Resûlullah Efendimiz (aleyhisselâm) buyurmuşlardır ki:
“Ramazân orucunu farz bilip sevâb bekleyerek oruç tutanların günâhları affolur.” [Buhârî]
“Ramazân ayı gelince, Cennet kapıları açılır. Cehennem kapıları kapanır ve şeytânlar zincire bağlanır.”

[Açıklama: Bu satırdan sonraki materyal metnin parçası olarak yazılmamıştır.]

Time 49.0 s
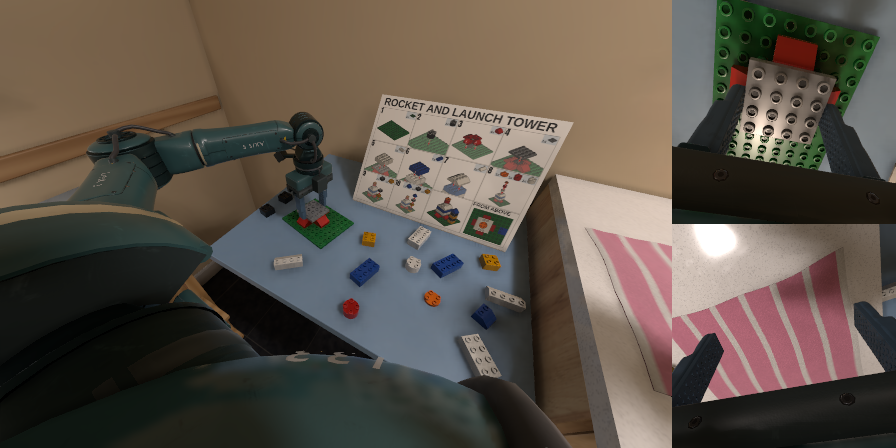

“Ramazân, bereket ayıdır. Allah bu ayda, günâhları bağışlar, duâları kabul eder. Bu ayın hakkını gözetin! Ancak Cehenneme gidecek olan, bu ayda rahmetten mahrûm kalır.” [Taberânî]

HÜRMET ETMELİ
İdrâkiyle şerefleneceğimiz mübârek Ramazân ayına hürmet etmek lâzımdır. Hürmet etmek için de, Allahü teâlânın emirlerini yerine getirmeli, yasaklarından kaçınmalıdır. Oruç tutup da, çeşitli günâhlar işleyen, meselâ gıybet eden, yalan söyleyen, kalb kıran, harâmlardan kaçmayan bir kimse, Ramazân ayına hürmet etmemiş olur.

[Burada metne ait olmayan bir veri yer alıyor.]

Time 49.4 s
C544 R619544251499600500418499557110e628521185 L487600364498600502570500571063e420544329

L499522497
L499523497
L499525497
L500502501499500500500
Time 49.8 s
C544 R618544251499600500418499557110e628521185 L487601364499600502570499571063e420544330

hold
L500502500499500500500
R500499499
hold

Bu konuda, muhtelif hadîs-i şerîflerde buyuruldu ki:
“Ramazân ayına çok hürmet etmelidir. Onun rahmeti mü’minleri sevindiricidir. O, öyle bir aydır ki; ilk günleri rahmet, ortası mağfiret ve sonu Cehennem ateşinden kurtulmaktır.”

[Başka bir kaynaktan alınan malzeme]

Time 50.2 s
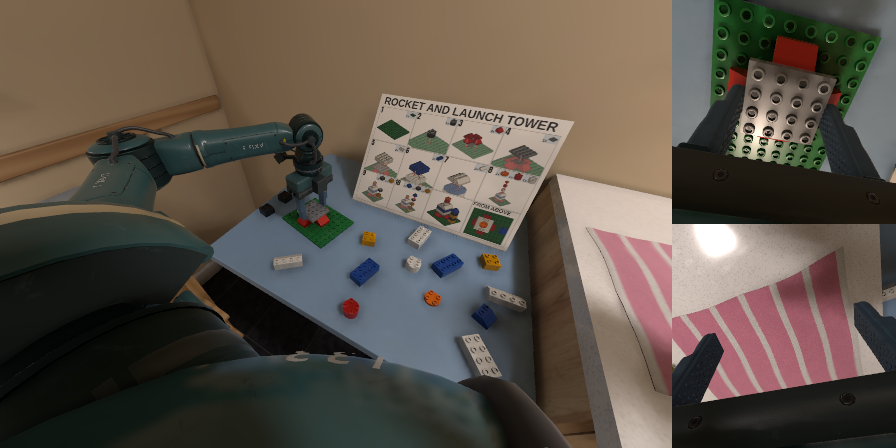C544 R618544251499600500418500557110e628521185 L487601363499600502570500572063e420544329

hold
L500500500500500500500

“Allahü teâlâ, ramazân ayında günâh işlemeyi terk eden kimsenin, onbir aylık günâhını mağfiret eder.”
“Dikkatli olun. Ramazân ayındaki sevâp ve günâhlar katlarıyla yazılır. Ramazânda çok namaz kılınız. Çok Kur’ân-ı kerîm okuyunuz. Çünkü ramazân ayında okunan Kur’ân-ı kerîmin her bir harfi için, Cenâb-ı Hak, Cennet bahçelerinden bir bahçe ihsân eder.”
“Ramazân ayında bir günâh işleyen, iki azâba müstehak olur. Ramazân ayında bir iyilik eden de, iki sevâba kavuşur.”
“Ramazân ayının gündüz ve gecesinde Kur’ân-ı kerîmden bir âyet okuyana, her harfi için bir şehîd sevâbı verilir.”